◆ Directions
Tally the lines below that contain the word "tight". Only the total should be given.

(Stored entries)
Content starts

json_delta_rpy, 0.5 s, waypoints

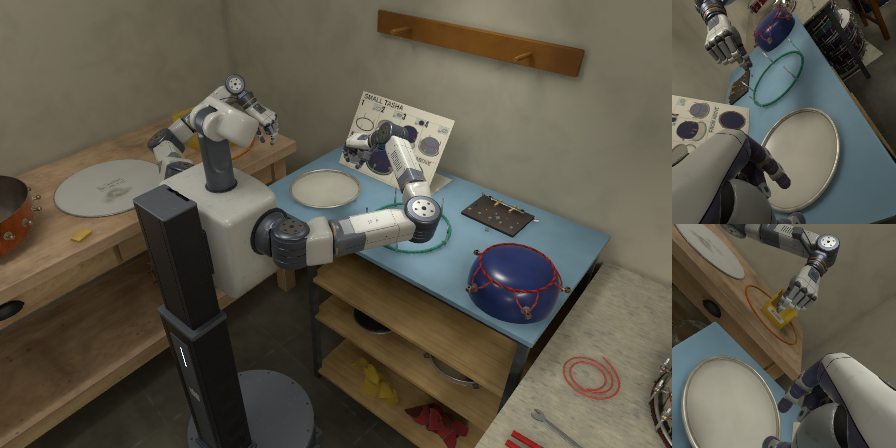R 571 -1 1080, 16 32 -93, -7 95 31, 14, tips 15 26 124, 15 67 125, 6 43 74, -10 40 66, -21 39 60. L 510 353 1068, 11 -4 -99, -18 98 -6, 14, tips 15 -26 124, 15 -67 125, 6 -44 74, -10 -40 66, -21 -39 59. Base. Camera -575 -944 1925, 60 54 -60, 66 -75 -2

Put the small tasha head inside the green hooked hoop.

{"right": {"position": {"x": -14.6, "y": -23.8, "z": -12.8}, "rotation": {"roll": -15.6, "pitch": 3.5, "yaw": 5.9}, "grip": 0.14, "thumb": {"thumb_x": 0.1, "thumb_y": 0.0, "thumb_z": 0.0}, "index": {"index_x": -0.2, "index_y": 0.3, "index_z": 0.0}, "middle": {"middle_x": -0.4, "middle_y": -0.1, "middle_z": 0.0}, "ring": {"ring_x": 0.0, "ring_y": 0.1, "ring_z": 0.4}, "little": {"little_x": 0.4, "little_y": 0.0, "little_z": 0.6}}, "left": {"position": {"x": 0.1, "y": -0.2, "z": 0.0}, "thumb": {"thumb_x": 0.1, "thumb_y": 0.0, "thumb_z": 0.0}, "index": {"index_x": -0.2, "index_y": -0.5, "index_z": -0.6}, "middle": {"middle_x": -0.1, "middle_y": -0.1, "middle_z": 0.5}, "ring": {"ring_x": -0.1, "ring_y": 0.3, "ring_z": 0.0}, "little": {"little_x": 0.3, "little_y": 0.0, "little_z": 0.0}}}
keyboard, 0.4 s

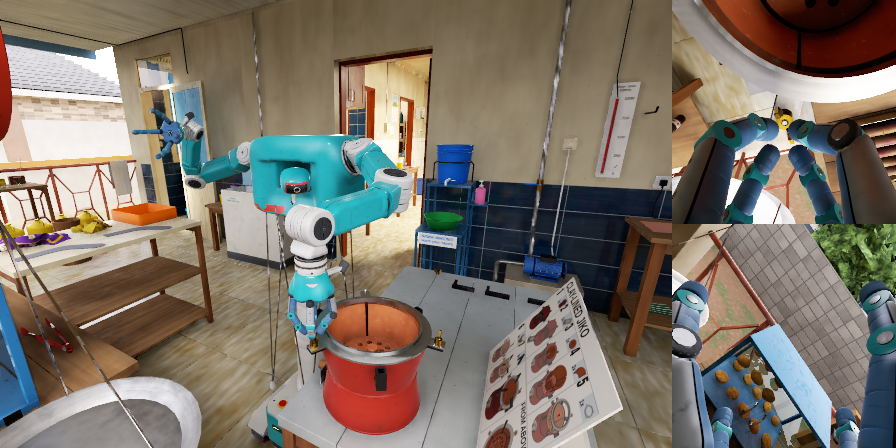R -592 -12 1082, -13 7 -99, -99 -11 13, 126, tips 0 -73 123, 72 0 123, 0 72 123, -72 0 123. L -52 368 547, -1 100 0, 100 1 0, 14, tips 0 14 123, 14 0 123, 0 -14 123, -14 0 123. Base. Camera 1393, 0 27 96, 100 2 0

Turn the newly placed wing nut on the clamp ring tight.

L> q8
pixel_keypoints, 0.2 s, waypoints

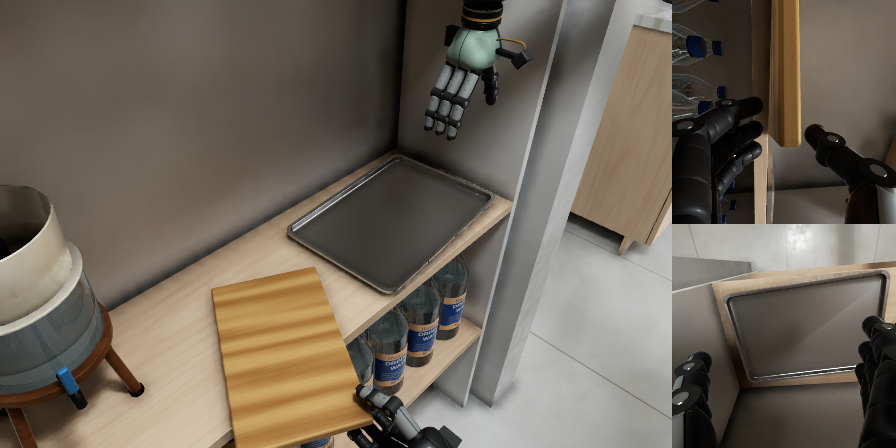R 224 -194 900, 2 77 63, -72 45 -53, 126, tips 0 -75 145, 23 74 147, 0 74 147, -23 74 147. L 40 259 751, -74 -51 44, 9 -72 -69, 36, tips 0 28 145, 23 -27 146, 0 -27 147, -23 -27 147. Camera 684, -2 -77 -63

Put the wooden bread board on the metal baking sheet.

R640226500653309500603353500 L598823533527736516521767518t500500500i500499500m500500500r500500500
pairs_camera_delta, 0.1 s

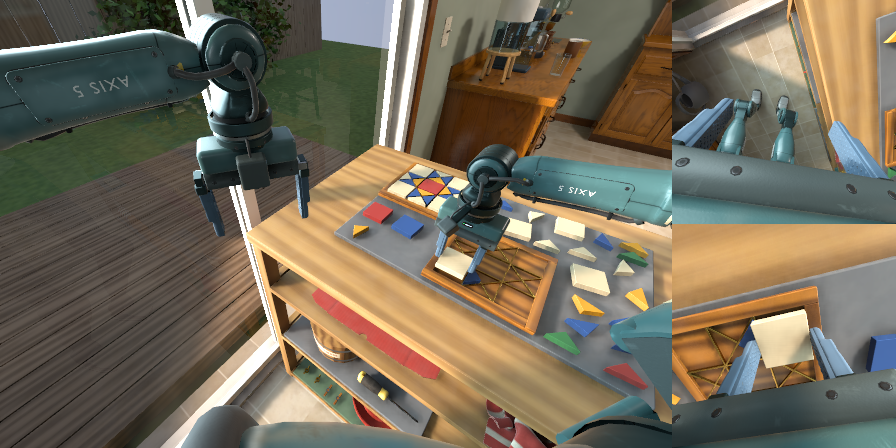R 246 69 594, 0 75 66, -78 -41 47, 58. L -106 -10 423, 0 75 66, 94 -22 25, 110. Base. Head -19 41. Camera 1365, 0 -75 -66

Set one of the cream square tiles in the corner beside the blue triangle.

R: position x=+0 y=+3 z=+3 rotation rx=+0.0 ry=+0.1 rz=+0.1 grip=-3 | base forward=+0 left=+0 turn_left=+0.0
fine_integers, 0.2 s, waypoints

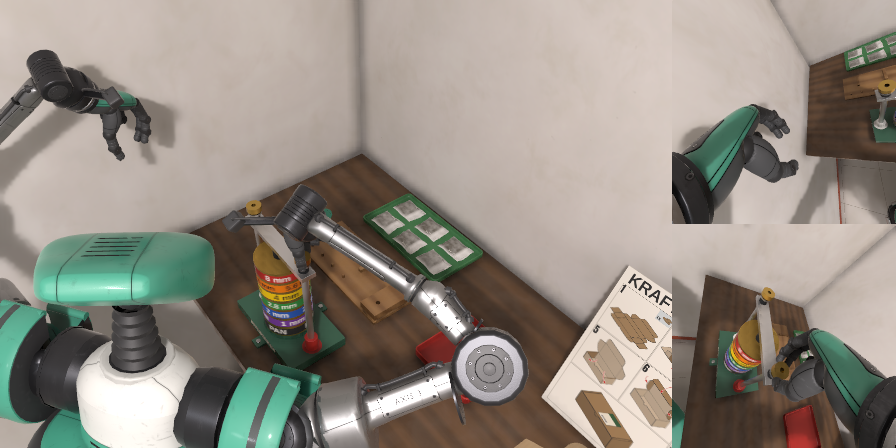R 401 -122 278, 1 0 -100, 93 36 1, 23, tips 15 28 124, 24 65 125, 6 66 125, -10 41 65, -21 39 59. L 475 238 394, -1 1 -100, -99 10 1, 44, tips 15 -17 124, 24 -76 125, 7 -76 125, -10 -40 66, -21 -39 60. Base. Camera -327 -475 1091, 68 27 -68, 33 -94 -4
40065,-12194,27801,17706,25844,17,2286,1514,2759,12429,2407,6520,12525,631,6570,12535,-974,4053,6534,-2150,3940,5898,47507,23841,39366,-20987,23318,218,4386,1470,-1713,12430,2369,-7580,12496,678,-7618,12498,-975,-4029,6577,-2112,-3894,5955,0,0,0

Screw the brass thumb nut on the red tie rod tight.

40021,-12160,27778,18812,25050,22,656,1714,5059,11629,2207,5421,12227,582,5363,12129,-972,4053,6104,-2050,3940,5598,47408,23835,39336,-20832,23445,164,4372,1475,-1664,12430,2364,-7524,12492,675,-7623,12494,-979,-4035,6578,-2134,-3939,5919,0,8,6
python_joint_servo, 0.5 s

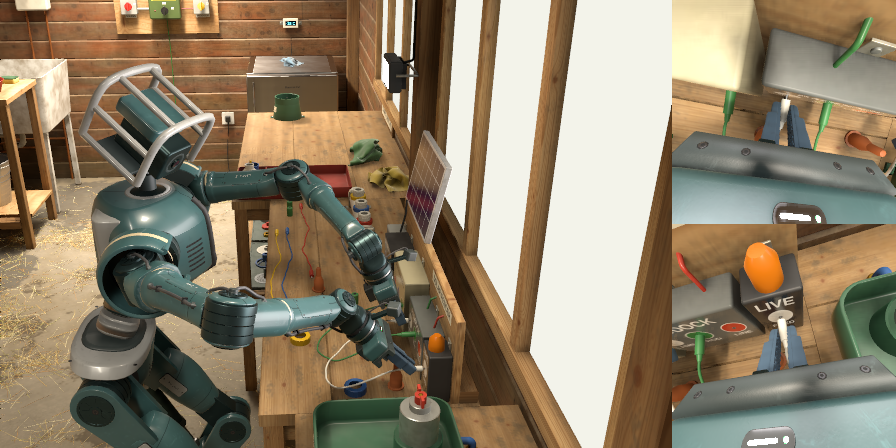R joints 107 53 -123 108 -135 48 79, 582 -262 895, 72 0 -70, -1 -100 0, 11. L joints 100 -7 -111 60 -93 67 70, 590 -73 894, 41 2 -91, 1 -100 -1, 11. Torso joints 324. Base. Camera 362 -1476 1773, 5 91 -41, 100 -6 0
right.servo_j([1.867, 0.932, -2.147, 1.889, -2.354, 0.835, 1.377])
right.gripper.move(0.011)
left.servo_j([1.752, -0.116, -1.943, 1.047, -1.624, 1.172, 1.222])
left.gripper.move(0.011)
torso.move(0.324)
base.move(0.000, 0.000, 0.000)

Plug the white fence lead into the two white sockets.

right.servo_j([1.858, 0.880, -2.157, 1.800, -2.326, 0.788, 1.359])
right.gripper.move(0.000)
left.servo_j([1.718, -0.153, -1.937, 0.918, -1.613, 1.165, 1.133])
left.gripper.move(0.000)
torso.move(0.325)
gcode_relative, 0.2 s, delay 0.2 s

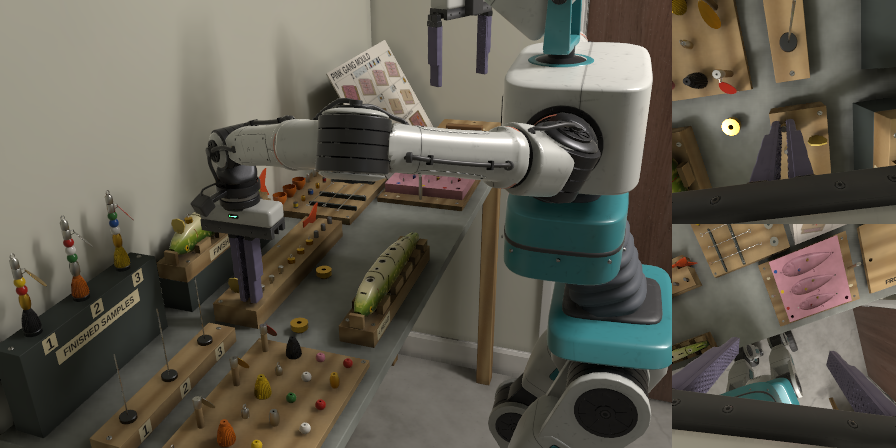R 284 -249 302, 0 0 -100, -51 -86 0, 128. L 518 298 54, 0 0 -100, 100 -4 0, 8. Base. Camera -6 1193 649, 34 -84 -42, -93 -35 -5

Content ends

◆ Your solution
2